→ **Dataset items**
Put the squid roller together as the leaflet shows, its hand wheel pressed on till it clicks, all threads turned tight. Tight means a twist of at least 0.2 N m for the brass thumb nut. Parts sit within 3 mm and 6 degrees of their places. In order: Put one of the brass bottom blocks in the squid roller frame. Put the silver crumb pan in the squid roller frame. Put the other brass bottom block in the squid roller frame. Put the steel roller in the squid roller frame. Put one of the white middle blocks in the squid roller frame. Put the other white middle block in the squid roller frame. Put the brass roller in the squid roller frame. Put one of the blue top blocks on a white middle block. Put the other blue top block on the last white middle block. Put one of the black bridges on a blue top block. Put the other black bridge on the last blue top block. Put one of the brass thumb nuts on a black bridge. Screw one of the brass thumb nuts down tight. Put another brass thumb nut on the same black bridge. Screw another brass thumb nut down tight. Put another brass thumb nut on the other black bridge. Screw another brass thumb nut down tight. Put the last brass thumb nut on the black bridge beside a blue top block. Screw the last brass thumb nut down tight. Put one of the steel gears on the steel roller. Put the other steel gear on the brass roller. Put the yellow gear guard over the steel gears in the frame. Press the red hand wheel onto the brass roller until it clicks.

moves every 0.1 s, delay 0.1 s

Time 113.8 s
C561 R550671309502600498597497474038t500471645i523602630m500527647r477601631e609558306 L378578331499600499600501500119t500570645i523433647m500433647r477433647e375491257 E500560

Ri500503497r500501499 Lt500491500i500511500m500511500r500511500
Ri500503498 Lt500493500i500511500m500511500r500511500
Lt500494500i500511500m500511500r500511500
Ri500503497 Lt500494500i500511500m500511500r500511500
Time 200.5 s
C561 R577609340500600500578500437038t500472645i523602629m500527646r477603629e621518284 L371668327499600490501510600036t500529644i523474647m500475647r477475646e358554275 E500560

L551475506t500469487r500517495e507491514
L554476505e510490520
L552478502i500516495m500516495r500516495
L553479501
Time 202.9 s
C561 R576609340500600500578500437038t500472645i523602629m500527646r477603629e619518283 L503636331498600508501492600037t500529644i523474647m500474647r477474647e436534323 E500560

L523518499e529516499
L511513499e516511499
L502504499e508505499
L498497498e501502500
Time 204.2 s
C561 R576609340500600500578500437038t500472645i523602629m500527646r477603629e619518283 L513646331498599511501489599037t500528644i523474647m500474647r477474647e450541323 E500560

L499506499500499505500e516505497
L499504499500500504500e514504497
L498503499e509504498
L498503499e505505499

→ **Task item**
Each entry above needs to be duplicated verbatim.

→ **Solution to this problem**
Put the squid roller together as the leaflet shows, its hand wheel pressed on till it clicks, all threads turned tight. Tight means a twist of at least 0.2 N m for the brass thumb nut. Parts sit within 3 mm and 6 degrees of their places. In order: Put one of the brass bottom blocks in the squid roller frame. Put the silver crumb pan in the squid roller frame. Put the other brass bottom block in the squid roller frame. Put the steel roller in the squid roller frame. Put one of the white middle blocks in the squid roller frame. Put the other white middle block in the squid roller frame. Put the brass roller in the squid roller frame. Put one of the blue top blocks on a white middle block. Put the other blue top block on the last white middle block. Put one of the black bridges on a blue top block. Put the other black bridge on the last blue top block. Put one of the brass thumb nuts on a black bridge. Screw one of the brass thumb nuts down tight. Put another brass thumb nut on the same black bridge. Screw another brass thumb nut down tight. Put another brass thumb nut on the other black bridge. Screw another brass thumb nut down tight. Put the last brass thumb nut on the black bridge beside a blue top block. Screw the last brass thumb nut down tight. Put one of the steel gears on the steel roller. Put the other steel gear on the brass roller. Put the yellow gear guard over the steel gears in the frame. Press the red hand wheel onto the brass roller until it clicks.

moves every 0.1 s, delay 0.1 s

Time 113.8 s
C561 R550671309502600498597497474038t500471645i523602630m500527647r477601631e609558306 L378578331499600499600501500119t500570645i523433647m500433647r477433647e375491257 E500560

Ri500503497r500501499 Lt500491500i500511500m500511500r500511500
Ri500503498 Lt500493500i500511500m500511500r500511500
Lt500494500i500511500m500511500r500511500
Ri500503497 Lt500494500i500511500m500511500r500511500
Time 200.5 s
C561 R577609340500600500578500437038t500472645i523602629m500527646r477603629e621518284 L371668327499600490501510600036t500529644i523474647m500475647r477475646e358554275 E500560

L551475506t500469487r500517495e507491514
L554476505e510490520
L552478502i500516495m500516495r500516495
L553479501
Time 202.9 s
C561 R576609340500600500578500437038t500472645i523602629m500527646r477603629e619518283 L503636331498600508501492600037t500529644i523474647m500474647r477474647e436534323 E500560

L523518499e529516499
L511513499e516511499
L502504499e508505499
L498497498e501502500
Time 204.2 s
C561 R576609340500600500578500437038t500472645i523602629m500527646r477603629e619518283 L513646331498599511501489599037t500528644i523474647m500474647r477474647e450541323 E500560

L499506499500499505500e516505497
L499504499500500504500e514504497
L498503499e509504498
L498503499e505505499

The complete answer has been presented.